These are the cells and their boundaries: $$\newcommand{\ra}[1]{\!\!\!\!\!\xrightarrow{\quad#1\quad}\!\!\!\!\!} \newcommand{\la}[1]{\!\!\!\!\!\xleftarrow{\quad#1\quad}\!\!\!\!\!} \begin{array}{lccccccccccc} & & 2\text{-chains} & \text{boundary} & 1\text{-chains} & \text{boundary} & 0\text{-chains} \\ \hline \text{}& & \tau & \mapsto & b - d \\ & & & & a & \mapsto & B-A \\ & & & & b & \mapsto & 0 \\ & & & & d & \mapsto & 0 \\ \end{array}$$ This is the chain complex of the cylinder: $$\newcommand{\ra}[1]{\!\!\!\!\!\xrightarrow{\quad#1\quad}\!\!\!\!\!} \newcommand{\la}[1]{\!\!\!\!\!\xleftarrow{\quad#1\quad}\!\!\!\!\!} \begin{array}{lccccccccccc} \text{}& & C_{2}=< \tau > & \ra{\partial} & C_{1}=< a,b,d > & \ra{\partial} & C_0 =< A,B > \\ &&&\left[\begin{array}{cc}0\\1\\-1\end{array}\right]&&\left[\begin{array}{cc} -1&0&0\\ 1&0&0 \end{array}\right]\\ \text{}& & C_{2}={\bf R} & \ra{\partial} & C_{1}={\bf R}^3 & \ra{\partial} & C_0 ={\bf R}^2 \end{array}$$ These are the cochains: $$\newcommand{\ra}[1]{\!\!\!\!\!\xrightarrow{\quad#1\quad}\!\!\!\!\!} \newcommand{\la}[1]{\!\!\!\!\!\xleftarrow{\quad#1\quad}\!\!\!\!\!} \begin{array}{lccccccccccc} & & 2\text{-cochains} &\text{coboundary} & 1\text{-cochains} &\text{coboundary} & 0\text{-cochains} \\ \hline \text{generators:}& & 0 & \leftarrowtail & a^* & & \\ & & \tau^* & \leftarrowtail & b^* & & \\ & & -\tau^* & \leftarrowtail & d^* & & \\ & & & & -a^* & \leftarrowtail & A^* \\ & & & & a^* & \leftarrowtail & B^* \\ \end{array}$$ This is the cochain complex of the cylinder: $$\newcommand{\ra}[1]{\!\!\!\!\!\xrightarrow{\quad#1\quad}\!\!\!\!\!} \newcommand{\la}[1]{\!\!\!\!\!\xleftarrow{\quad#1\quad}\!\!\!\!\!} \begin{array}{lccccccccccc} \text{}& & C^{2}=< \tau^* > & \la{\partial^*} & C^{1}=< a^*,b^*,d^* > & \la{\partial^*} & C^0 =< A^*,B^* > \\ &&&\left[\begin{array}{cc}0&1&-1\end{array}\right]&&\left[\begin{array}{cc} -1&1\\ 0&0\\ 0&0 \end{array}\right]\\ \text{}& & C^{2}={\bf R} & \la{\partial^*} & C^{1}={\bf R}^3 & \la{\partial^*} & C^0 ={\bf R}^2 \end{array}$$ Now, the kernel of the first linear operator (rank $1$), the exterior derivative of the $1$-forms, is $2$-dimensional.

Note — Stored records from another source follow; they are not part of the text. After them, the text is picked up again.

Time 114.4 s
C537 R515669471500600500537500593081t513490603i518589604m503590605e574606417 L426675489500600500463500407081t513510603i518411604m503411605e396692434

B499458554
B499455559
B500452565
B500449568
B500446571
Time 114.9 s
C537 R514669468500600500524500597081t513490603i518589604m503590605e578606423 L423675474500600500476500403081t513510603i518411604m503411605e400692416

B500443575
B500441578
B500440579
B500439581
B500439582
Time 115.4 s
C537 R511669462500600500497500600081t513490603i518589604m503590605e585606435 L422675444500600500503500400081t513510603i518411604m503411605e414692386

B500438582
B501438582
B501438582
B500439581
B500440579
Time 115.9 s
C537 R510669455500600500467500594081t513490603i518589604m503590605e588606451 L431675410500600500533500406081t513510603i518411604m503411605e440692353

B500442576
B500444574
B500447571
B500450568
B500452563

The image of the second linear operator (rank $1$), the exterior derivative of the $0$-forms, is $1$-dimensional. These two can't be the same subspace of $C^1$! Therefore, we have for the cylinder, again:

  • not all closed $1$-forms are exact”.

In fact, it's easy to point out a non-exact closed $1$-form: $b^*+d^*$.

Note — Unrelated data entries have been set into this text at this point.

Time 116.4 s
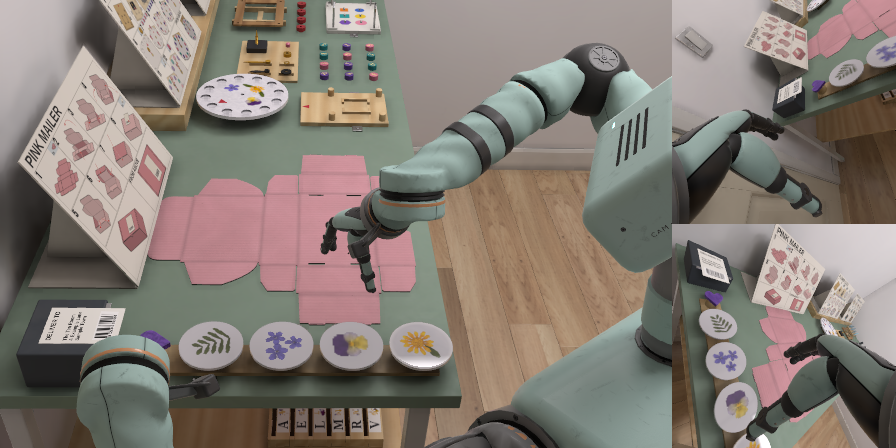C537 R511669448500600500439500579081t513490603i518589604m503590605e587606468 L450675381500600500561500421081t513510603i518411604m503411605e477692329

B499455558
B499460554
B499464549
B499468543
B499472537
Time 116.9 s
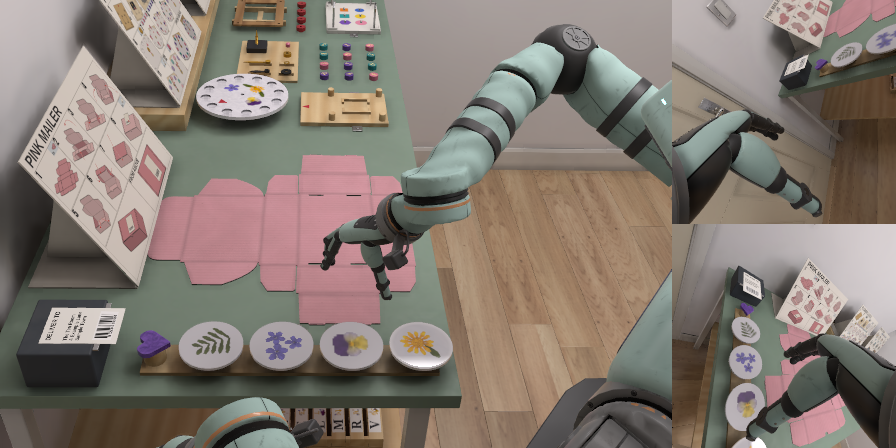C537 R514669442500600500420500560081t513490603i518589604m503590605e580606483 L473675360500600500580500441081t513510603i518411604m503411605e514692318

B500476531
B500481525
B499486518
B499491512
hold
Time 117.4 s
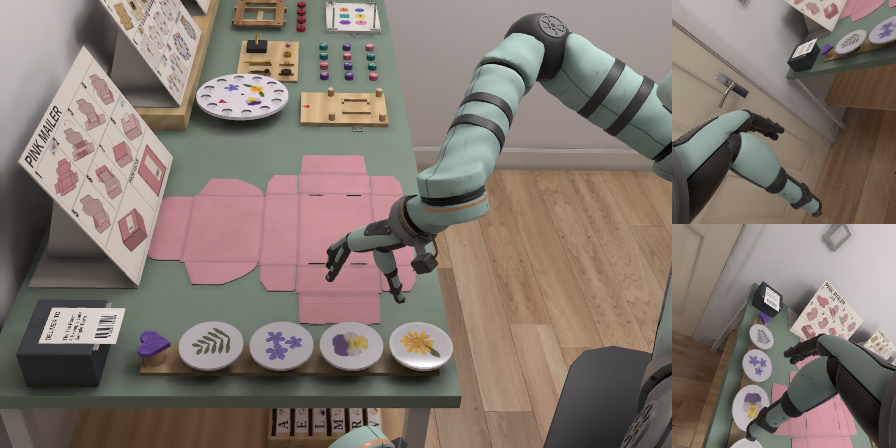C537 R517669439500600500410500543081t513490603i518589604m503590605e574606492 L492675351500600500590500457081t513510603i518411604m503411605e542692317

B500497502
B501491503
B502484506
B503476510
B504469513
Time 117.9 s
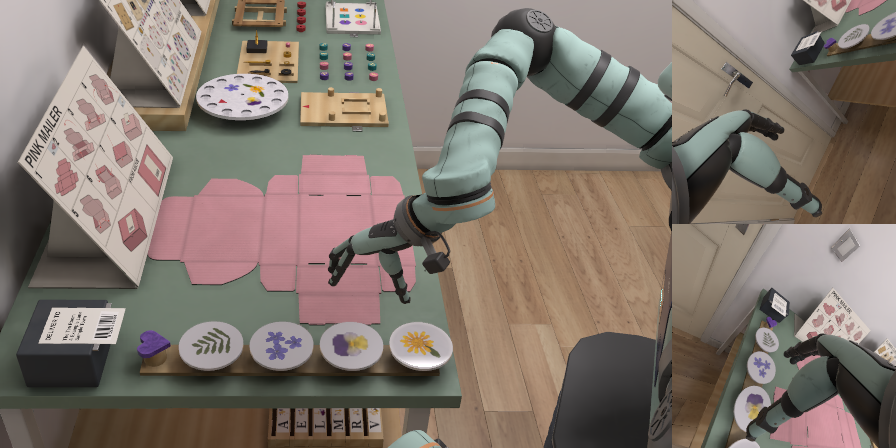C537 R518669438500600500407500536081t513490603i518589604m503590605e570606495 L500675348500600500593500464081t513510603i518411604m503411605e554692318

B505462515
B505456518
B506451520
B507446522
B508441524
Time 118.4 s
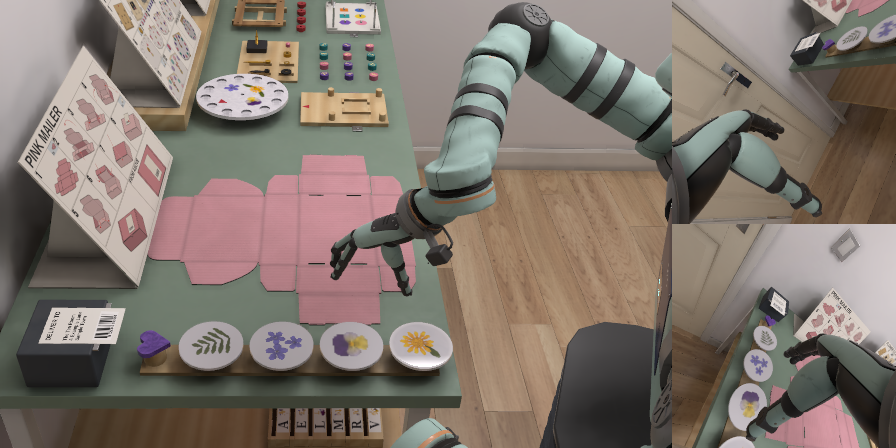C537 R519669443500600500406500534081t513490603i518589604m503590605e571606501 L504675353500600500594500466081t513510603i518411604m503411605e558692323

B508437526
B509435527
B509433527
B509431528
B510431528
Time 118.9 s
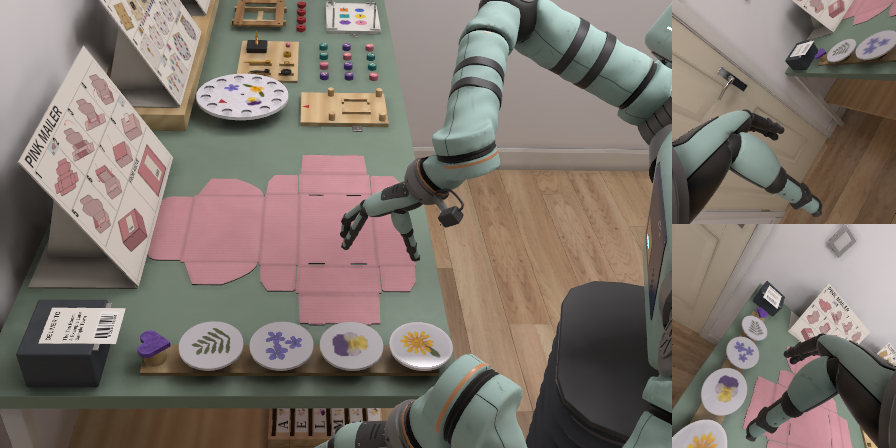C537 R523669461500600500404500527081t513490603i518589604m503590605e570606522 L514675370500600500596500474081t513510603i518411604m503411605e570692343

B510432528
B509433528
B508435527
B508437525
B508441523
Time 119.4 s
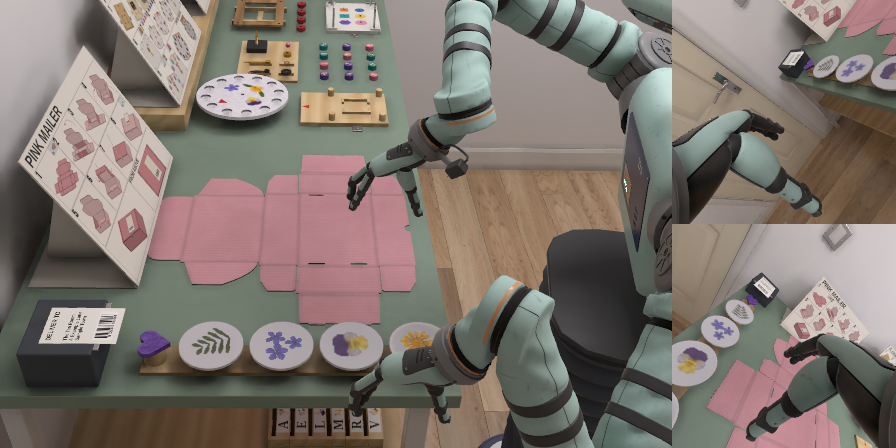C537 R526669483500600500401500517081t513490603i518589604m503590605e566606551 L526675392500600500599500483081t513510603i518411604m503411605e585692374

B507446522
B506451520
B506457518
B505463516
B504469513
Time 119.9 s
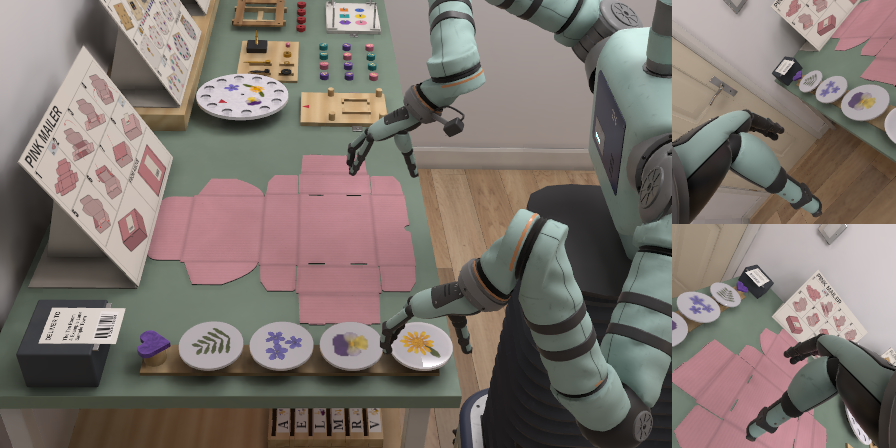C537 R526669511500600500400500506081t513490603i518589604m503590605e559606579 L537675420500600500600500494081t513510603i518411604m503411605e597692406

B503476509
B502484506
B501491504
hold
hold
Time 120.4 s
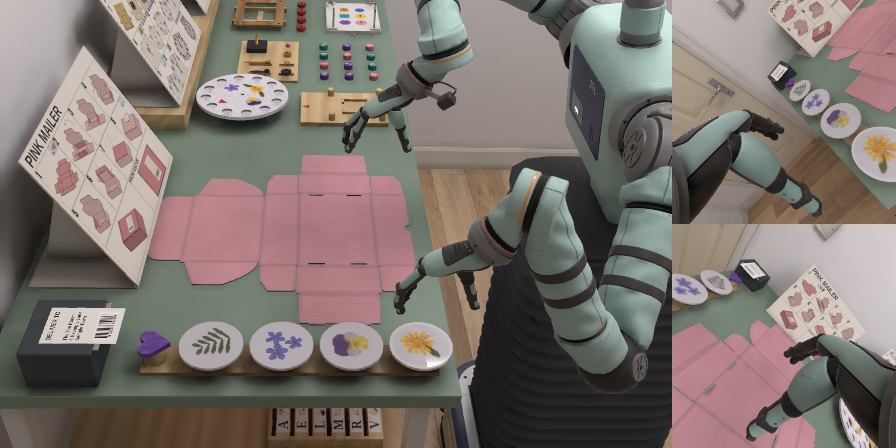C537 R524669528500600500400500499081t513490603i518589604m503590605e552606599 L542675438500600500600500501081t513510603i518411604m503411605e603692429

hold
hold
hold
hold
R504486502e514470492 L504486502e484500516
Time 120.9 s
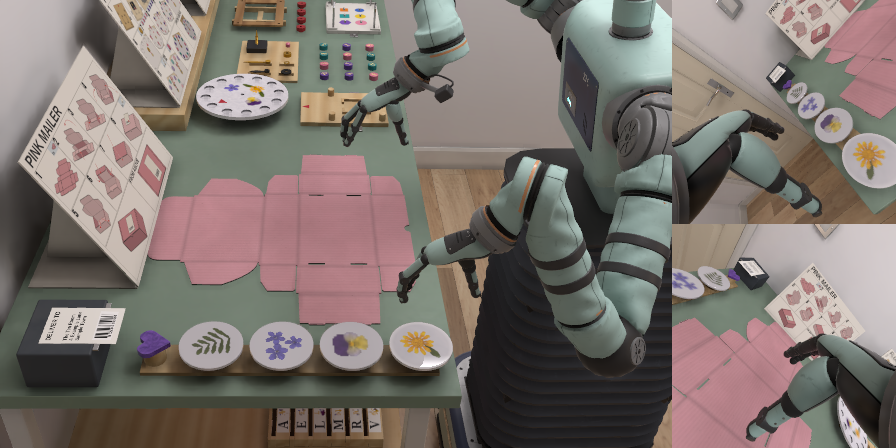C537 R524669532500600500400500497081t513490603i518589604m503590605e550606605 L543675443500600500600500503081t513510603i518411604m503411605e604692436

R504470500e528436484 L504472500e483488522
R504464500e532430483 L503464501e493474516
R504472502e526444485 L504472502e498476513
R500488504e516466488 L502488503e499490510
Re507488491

So, both calculus and discrete calculus detect, and are affected by, the tunnel of the cylinder.

Now, the second question, the orientability of the surfaces... While a tunnel is a $1$-dimensional topological feature, this one is $2$-dimensional. We will, therefore, concentrate on another part of the cochain complex.

Here's a simple computation on the plane: $$\operatorname{rot} <-y,0>=\operatorname{rot} <0,x> =1.$$ So, the constant function is the rotor of some vector field. We jump to the conclusion that all functions are. We can restate this idea in terms of differential forms, as follows:

  • “all functions are rotors” means
  • “all $2$-forms are exact”.

Does this hold for the projective plane? We make it from the square by gluing its edge to itself by identifying all pairs of antipodal points:

Projective plane.png

Is, this time, $1$ the rotor of some vector field? Even though neither $<-y,0>$ nor $<0,x>$ is properly defined on the projective plane, we can get another one: $$F= \left< -\frac{1}{2}y,\ \frac{1}{2}x \right>.$$ It is made from a rotation vector field $V=<-y,x>$ via division...

Rotation vector field on projective plane.png

Its rotor is our constant function: $$\operatorname{rot}F=\operatorname{rot} \left< -\frac{1}{2}y,\ \frac{1}{2}x \right> =1.$$ We jump to the conclusion here that

  • “all $2$-forms are exact”.

Now discrete calculus... The equivalence relation that makes the projective plane from the square is: $$p \sim q,$$ where $p=a+b$, $q=d+c$.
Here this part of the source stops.